A shadow fell over the hood, blurring the line she followed with her brush. Lifting it so she didn’t smudge the paint, she looked up to find Marty watching her, hands on his hips, a slight tremor running through the muscles of his arms. She’d noticed the tremors had gotten worse since she’d arrived. How long before the disease stole his movement, his dignity?
“Looking good, girl. Carter’s gotta be happy with that.”
Charlie stepped back to admire her work, a stab of pride warming her blood. She’d put her heart and soul into this job, just as she had put everything into the new design she hoped would one day go on Mason’s pickup. “You like it?”
“I darn well love it. You’ve got talent, girl.”

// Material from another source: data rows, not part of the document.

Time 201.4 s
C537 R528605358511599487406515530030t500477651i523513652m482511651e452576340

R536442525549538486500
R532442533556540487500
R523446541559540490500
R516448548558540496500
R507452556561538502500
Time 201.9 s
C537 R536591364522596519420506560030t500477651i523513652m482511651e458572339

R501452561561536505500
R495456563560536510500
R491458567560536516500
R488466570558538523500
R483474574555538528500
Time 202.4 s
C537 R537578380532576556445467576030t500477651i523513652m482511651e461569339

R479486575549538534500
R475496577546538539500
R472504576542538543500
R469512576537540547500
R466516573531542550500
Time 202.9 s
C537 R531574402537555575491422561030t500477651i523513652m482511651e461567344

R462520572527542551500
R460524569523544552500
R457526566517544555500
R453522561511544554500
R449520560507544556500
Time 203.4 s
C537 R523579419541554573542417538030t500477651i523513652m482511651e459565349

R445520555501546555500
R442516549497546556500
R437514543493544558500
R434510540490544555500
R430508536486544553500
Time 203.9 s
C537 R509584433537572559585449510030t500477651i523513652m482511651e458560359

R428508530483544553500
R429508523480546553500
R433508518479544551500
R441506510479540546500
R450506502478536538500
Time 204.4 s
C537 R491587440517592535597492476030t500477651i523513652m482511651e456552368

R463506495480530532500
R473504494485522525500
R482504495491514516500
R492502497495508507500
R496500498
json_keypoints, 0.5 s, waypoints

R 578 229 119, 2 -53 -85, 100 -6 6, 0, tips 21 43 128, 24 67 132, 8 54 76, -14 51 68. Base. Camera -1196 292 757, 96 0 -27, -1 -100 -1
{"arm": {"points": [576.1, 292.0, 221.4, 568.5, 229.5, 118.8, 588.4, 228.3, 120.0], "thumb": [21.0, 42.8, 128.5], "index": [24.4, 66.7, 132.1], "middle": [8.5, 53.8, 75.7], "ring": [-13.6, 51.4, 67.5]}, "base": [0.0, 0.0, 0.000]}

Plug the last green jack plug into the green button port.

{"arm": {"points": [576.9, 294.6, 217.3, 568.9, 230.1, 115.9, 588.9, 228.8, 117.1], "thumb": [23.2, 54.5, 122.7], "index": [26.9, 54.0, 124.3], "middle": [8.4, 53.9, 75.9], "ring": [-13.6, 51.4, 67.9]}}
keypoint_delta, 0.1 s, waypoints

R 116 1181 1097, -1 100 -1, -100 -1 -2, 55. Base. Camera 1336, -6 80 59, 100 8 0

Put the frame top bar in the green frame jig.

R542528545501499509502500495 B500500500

She let the praise flow over her, inhaled it, embraced it. “Thank you, Marty.”
The old man flicked an imaginary speck of dust off his sleeve. “You look so much like your mother. The way she was in the early days.”
“I hadn’t realized how much until you showed me the photograph. She’s changed since then.” When had the light gone from her eyes?
“She was a beauty. Crowned Miss Florida way back when she was just eighteen.”
“Really?” Charlie raised her eyebrows. She hadn’t known, had never seen any evidence of it either in trophies or photographs.
Marty leaned lightly on the fender and ran his hand over the smooth cream duco. “Your father snapped her up right out from under the noses of his rivals.” He shook his head. “She changed after that. I guess she had to when your father made it big on the track.”